The Heimchen are imagined to be the wailing souls of unbaptized children, accompanying Perchta as their leader, according to the lore of Thuringia, (Note: Bechstein, #168,) especially the Saalthal (valley of Saale) stretching from Bucha toWilhelmsdorf, including the mentioned below. (Note: Bechstein TS (1898) #229 describes the two doomed villages of Cosdorf und Rödern as being in the Saal river system corridor from Bucha to Wilhelmsdorf, but also identifies the villages as Orlagau villages.)

She is called Heimchenkönigin, i.e. Heimchen-Queen in one local tale. There is also a belief that a stridulating Heimchen or house cricket sits on the nose of Percht.

In the Orlagau in Thuringia (Note: , the "basin of the Orla", a tributary of the Saale on its right bank.) the Heimchen, who are also called Heimele, Butzelmännchen (little bogeymen), and Erdmännele (earth manikins), are thought of as tiny earth spirits, as tall as a finger is long, who dwell in the mouse holes of houses. They regularly appear in the evening, dressed in white, of cheerful disposition, with hundreds of them dancing some round dance in the meadow. They indicate beforehand whether the house dwellers will meet good or bad luck and, if well taken care of, at times might also place gifts in front of their mouse hole in the morning. Those gifts are said to be delectable and very dainty, being found in small golden caskets. The friendly, childishly gay, playful little dwarves love to help humans unseen, be it that they tend to fields and cattle or keep watch on children whose parents are absent.

According to legend, there once stood the villages of Cosdorf and Rödern in the Orlagau (or in the Saal river corridor south of Bucha) the Heimchen once diligently helped the farmers with their work in the abovementioned way which made the area exceptionally wealthy.
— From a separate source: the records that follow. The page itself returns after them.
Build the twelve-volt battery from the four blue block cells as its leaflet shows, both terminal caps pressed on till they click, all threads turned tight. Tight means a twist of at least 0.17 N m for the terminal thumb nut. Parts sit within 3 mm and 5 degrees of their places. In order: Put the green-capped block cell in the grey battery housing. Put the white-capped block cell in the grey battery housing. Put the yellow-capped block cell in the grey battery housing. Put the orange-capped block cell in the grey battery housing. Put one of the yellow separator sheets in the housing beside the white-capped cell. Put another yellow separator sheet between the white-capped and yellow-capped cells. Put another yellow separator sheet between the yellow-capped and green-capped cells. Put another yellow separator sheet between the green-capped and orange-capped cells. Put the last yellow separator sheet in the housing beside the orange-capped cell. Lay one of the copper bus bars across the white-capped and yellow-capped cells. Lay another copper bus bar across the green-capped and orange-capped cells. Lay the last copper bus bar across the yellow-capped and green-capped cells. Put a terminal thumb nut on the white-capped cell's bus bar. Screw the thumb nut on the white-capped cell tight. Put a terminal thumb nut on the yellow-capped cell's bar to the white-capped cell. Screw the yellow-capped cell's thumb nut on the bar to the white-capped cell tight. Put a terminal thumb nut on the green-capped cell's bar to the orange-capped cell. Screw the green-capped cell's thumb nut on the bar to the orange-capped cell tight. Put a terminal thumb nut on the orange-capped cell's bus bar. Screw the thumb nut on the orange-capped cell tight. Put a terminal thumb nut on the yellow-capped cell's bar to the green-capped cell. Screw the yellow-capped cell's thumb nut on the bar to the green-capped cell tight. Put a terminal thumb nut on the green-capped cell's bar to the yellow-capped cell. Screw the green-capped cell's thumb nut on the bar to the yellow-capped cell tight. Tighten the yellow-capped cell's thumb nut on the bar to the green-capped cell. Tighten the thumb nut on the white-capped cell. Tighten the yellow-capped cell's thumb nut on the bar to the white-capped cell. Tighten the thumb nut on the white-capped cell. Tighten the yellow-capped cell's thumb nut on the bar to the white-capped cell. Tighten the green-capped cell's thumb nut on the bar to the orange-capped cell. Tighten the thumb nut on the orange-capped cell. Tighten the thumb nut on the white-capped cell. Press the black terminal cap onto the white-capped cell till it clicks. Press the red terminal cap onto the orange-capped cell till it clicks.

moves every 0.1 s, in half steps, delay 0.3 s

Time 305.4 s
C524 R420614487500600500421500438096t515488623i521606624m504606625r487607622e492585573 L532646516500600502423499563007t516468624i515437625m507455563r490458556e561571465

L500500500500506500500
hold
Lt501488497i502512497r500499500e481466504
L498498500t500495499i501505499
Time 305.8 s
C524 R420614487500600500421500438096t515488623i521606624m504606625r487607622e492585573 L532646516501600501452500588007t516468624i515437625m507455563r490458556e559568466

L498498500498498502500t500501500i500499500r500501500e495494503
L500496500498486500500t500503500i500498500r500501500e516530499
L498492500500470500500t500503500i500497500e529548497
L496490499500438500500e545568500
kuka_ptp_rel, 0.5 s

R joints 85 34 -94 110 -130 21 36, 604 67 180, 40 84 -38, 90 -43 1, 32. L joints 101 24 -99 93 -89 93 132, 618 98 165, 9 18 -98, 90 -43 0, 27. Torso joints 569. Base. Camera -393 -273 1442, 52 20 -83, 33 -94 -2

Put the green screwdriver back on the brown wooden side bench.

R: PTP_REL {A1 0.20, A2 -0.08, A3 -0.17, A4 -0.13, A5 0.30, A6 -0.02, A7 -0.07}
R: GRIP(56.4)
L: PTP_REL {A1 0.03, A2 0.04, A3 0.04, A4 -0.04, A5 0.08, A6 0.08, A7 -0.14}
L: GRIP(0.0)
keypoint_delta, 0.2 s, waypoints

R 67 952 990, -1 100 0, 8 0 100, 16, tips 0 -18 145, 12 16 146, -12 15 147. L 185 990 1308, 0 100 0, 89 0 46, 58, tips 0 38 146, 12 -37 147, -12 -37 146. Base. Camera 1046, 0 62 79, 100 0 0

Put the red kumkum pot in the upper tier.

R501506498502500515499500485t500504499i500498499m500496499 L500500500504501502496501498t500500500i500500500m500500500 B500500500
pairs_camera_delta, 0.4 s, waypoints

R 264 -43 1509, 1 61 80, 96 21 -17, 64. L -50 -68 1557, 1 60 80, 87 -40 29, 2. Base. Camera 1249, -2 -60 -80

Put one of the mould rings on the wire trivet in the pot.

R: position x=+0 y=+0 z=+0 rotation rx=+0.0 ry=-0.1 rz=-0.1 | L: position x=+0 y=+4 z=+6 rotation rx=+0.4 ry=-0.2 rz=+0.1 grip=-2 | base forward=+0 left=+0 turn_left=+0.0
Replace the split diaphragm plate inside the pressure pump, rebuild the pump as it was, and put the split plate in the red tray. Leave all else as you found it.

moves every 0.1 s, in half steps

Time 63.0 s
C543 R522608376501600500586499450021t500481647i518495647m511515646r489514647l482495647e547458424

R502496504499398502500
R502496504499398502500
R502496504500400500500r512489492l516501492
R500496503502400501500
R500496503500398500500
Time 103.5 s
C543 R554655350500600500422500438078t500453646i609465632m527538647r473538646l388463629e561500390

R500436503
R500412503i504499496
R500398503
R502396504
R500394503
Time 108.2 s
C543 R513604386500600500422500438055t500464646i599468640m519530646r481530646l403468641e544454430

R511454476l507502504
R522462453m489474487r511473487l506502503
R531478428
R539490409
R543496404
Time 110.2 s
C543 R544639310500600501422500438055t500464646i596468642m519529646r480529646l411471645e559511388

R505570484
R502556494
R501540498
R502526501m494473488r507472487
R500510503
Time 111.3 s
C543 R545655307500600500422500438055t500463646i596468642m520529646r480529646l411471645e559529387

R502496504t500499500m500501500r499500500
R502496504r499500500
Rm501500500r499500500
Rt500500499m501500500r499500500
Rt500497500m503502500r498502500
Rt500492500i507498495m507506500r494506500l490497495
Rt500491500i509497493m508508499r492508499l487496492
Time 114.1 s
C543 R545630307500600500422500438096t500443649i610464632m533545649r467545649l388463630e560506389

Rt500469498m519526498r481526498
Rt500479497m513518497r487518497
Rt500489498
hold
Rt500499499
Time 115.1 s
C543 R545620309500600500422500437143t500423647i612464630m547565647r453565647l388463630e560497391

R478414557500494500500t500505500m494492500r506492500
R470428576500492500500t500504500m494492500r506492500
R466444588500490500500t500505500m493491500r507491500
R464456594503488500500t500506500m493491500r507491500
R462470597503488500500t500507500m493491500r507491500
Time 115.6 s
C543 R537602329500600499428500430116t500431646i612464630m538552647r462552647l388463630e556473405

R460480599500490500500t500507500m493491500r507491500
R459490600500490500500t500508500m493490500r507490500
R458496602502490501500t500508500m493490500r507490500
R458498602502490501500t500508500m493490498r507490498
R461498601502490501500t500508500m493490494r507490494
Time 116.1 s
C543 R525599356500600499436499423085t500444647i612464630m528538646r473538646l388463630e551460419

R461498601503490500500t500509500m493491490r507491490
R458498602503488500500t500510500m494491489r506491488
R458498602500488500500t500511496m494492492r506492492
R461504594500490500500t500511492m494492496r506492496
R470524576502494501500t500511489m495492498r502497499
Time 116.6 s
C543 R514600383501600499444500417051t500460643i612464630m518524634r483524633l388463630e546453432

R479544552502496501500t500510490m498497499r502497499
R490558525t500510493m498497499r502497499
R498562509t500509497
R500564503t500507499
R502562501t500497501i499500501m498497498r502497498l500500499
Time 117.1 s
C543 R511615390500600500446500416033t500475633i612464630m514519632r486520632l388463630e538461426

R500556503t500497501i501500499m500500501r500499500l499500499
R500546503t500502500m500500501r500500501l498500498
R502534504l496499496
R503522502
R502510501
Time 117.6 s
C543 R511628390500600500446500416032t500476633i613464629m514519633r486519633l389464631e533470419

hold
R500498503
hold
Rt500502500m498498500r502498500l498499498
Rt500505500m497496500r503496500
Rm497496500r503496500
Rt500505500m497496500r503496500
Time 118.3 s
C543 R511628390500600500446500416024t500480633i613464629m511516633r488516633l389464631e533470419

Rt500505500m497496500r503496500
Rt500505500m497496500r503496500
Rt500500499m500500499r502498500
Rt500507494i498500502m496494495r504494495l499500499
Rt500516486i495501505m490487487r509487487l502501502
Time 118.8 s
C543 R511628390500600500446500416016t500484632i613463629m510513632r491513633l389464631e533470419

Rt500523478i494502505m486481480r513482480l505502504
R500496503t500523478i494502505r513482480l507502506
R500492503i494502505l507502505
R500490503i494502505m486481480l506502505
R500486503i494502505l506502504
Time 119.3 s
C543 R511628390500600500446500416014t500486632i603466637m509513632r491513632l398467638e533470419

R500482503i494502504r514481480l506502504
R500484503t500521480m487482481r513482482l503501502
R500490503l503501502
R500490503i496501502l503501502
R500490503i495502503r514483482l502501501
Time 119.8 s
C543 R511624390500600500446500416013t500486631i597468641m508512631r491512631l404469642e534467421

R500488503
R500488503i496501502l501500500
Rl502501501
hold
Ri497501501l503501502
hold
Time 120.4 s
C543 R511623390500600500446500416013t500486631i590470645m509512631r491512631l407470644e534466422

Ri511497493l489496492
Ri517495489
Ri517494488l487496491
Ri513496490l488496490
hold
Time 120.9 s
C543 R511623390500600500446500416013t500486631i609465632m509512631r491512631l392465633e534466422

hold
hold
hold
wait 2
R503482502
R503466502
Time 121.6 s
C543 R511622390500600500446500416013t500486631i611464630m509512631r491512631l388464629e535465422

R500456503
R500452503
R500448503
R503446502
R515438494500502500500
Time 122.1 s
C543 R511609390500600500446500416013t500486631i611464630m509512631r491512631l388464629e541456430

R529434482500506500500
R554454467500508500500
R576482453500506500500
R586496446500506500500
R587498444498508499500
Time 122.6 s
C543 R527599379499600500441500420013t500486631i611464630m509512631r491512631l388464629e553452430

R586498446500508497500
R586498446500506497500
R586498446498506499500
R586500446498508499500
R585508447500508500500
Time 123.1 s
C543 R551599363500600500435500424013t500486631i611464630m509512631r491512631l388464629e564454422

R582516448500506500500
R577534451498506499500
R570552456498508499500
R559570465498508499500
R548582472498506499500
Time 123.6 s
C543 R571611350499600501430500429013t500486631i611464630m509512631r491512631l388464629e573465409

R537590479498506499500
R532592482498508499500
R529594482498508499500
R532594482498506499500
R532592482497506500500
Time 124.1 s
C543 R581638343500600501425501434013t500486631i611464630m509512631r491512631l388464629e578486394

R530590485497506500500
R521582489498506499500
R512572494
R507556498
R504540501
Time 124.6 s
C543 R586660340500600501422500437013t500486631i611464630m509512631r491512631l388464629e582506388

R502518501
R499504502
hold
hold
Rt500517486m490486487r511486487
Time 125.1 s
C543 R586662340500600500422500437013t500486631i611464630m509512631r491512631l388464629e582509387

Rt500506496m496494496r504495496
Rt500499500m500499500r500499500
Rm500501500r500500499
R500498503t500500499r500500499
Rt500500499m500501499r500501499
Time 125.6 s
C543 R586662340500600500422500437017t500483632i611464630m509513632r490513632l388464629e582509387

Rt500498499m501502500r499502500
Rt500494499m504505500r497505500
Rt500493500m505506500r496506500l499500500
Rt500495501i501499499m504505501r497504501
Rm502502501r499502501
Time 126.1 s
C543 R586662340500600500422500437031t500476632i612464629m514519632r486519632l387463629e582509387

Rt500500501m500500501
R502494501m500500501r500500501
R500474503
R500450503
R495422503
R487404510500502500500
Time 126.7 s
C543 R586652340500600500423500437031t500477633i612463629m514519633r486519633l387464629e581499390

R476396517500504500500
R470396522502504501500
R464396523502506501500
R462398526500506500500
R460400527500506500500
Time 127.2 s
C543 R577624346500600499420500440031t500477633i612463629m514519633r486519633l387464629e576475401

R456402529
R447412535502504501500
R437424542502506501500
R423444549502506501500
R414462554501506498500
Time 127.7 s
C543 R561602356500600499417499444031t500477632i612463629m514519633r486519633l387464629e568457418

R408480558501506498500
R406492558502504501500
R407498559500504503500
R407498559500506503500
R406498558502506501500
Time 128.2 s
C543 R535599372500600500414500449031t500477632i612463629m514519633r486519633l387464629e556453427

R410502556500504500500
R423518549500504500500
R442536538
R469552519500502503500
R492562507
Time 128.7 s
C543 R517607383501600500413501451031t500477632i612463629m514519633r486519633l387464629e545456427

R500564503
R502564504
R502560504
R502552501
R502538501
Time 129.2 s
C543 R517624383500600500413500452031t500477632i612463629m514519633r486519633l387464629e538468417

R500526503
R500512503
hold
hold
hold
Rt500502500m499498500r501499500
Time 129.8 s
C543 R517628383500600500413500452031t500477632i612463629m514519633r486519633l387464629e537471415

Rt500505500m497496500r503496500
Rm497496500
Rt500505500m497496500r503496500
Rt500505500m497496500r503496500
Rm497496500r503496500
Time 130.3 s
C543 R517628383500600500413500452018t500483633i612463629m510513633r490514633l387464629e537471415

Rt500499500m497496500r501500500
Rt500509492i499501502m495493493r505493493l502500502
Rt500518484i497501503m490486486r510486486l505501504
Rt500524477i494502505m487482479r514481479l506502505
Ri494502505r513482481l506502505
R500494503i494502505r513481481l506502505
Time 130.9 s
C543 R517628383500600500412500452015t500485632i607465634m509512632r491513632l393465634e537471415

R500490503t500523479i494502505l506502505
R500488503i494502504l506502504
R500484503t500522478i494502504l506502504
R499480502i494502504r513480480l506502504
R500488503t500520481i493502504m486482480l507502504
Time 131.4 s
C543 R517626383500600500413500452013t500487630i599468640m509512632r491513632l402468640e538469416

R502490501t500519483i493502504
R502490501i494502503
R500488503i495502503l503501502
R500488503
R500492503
One day, though, a serious man came from afar who told the people that Perchta isn't to be trusted as the Heimchen are the souls of unbaptized children. When the people then avoided the Heimchen, Perchta decided that it was time to leave, and she and the Heimchen crossed the stream never to return again. (Note: Waschnitius (1913) and citing it.)

== Literature ==
- Ludwig Bechstein: Deutsches Sagenbuch. Meiningen 1852. (reprint: F. W. Hendel Verlag, Meersburg/Leipzig 1930.)
- Ludwig Bechstein: Thüringer Sagenbuch: Band 2. Coburg 1858. (reprint: Verlag Rockstuhl, Bad Langensalza 2014.)
- Ludwig Bechstein: Die goldene Schäferei. In: Ingeborg Haun, Jacob Grimm, Wilhelm Grimm, Hans Christian Andersen, Ludwig Bechstein, Wilhelm Hauff: Die schönsten Märchen. (Book without year, place and publisher. Germany, likely 2nd half of the 20th century.)
- Eckstein: Semmel. In: Hanns Bächtold-Stäubli, Eduard Hoffmann-Krayer: Handwörterbuch des Deutschen Aberglaubens: Band 7 Pflügen-Signatur. Berlin 1936. (reprint: Walter de Gruyter, Berlin/New York 2000, ISBN 978-3-11-016860-0)
- Riegler: Grille. In: Hanns Bächtold-Stäubli, Eduard Hoffmann-Krayer: Handwörterbuch des Deutschen Aberglaubens: Band 3 Freen-Hexenschuss. Berlin 1931. (reprint: Walter de Gruyter, Berlin/New York 2000, ISBN 978-3-11-016860-0)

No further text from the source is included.